3. Prosecution case in inert is that en 21-11- 1993 in the afternoon accused picked up quarrel with his wife Lila (hereinafter referred to as deceased) and in that process dealt a slab blow to her belly by use of the knife (M.O.I.) and as result of that the deceased died. Neighbourers of the accused came to the spot and found that deceased was lying dead and accused was sitting holding the blood stained knife in his hand and to the query of some of the co-villagers (that includes P.W. 1) accused made extra judicial confession relating to the crime. When the villagers wanted to go near him, accused retaliated and because of that with the help of P.W. 4, a co-villager and other witnesses (P.Ws. 1, 2 and 3) overpower the accused and tied him before proceeding to Police Station to lodge the report. After receipt of the FIR a routine investigation was conducted and ultimately charge-sheet was filed.

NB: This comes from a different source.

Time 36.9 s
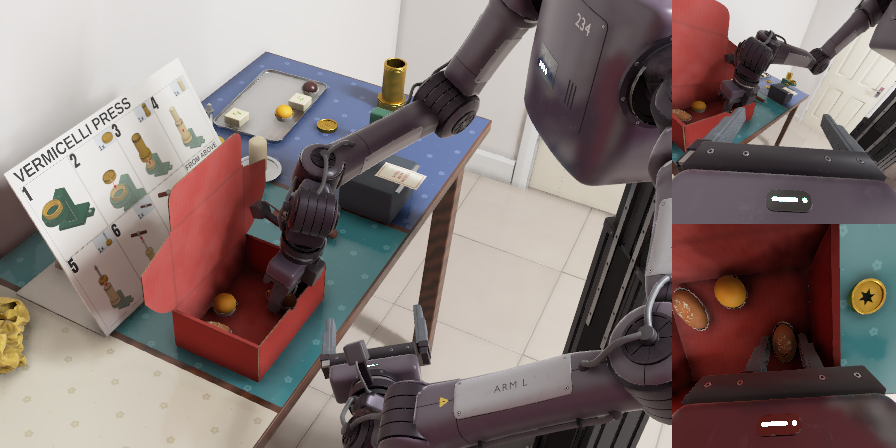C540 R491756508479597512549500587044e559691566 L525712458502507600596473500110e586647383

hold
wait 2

4. To substantiate the case, prosecution examined as many as ten witnesses and relied on documents marked Exts. 1 to 11 and material object. M.O. I. P.Ws. 1 to 4 are co-villagers of the accused. Each of them saw the accused sitting at the scene of occurrence holding the knife and the deceased lying dead with the injury. As noted above, P.W. 1 also stated about the extra judicial confession made by the accused. P.W. 9 is the doctor who conducted post-mortem examination and proved the post-mortem report (Ext. 9). On assessment of evidence on record, learned Sessions Judge found the deceased to have suffered homicidal death because of single stab blow given to the lower abdomen causing punctured wound of size 1' x 1' x 5' and that injury was sufficient in ordinary course to cause death of the deceased. Learned Sessions Judge also recorded the finding that evidence of P.Ws. 1 to 4 leaves no room for doubt about complicity of accused in committing the murder of his wife. Accordingly he found the accused guilty and convicted him under Section 302, IPC.

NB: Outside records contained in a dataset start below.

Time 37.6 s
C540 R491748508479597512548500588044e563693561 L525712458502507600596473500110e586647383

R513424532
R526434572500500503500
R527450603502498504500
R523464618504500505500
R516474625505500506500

5. After placing the whole fact, the evidence and the findings recorded by the trial Court, learned Counsel for the appellant finding no discrepancy in the evidence of P.Ws. 1 to 4 argues that the trial Court failed to appreciate the prosecution case regarding the quarrel between the accused and the deceased so as to attract the provision of Section 304, IPC relating to culpable homicide not amounting to murder. Accordingly he argues that under the given fact and evidence, accused may be convicted only for the offence under Section 304, Part-I, IPC Mr. Mohanty, learned Addl. Standing counsel argues that when the single stab blow was sufficient in ordinary course of nature to cause the death, the offence is made under Section 302, IPC. He further does not reply to the argument of the appellant that the incident took place due to sudden quarrel between the husband and wife.

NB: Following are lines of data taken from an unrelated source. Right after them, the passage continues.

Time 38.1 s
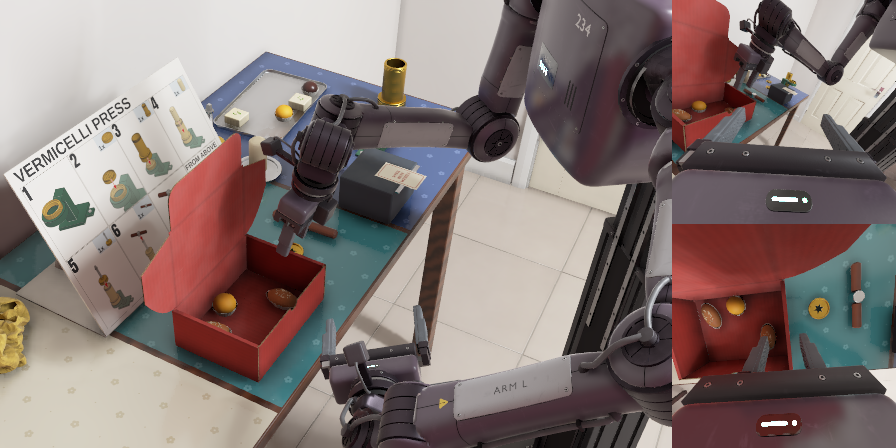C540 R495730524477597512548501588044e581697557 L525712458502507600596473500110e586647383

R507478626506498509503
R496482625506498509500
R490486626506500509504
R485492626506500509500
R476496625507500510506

6. Regard being had to the aforesaid submission, evidence on record and the findings recorded by the trial Court we find that learned Sessions Judge did not properly appreciate the preceding fact giving rise to dealing stab blow by the accused. As indicated earlier, it is the prosecution case that because of a quarrel between the husband and wife the accused dealt the stab blow. We do not forget the fact that the appellant as well as the deceased are tribals belonging to Keonjhar district. Their life style is adopted to such type of quarrel and sometimes at the spur of moment persons like the accused unable to control the temper and they commit offence of the present nature. Regard being had to all such circumstances, we feel it appropriate that the appellant be convicted under Section 304, Part-I, IPC instead of offence under Section 302, IPC. Accordingly we modify the conviction and the sentence.

7. In other words, the order of conviction under Section 302, IPC is set aside together with the sentence of imprisonment for life and in its place appellant is convicted under Section 304, Part-I, IPC and is sentenced to undergo R.I. for ten years.

8. It is stated at the Bar that in the meantime, as under trial prisoner and convict, the appellant has already spent more than ten years inside the jail. If that be so, then the appellant be released from jail custody forthwith unless his detention in jail is required in connection with any other case. The Jail Criminal Appeal is accordingly allowed in part.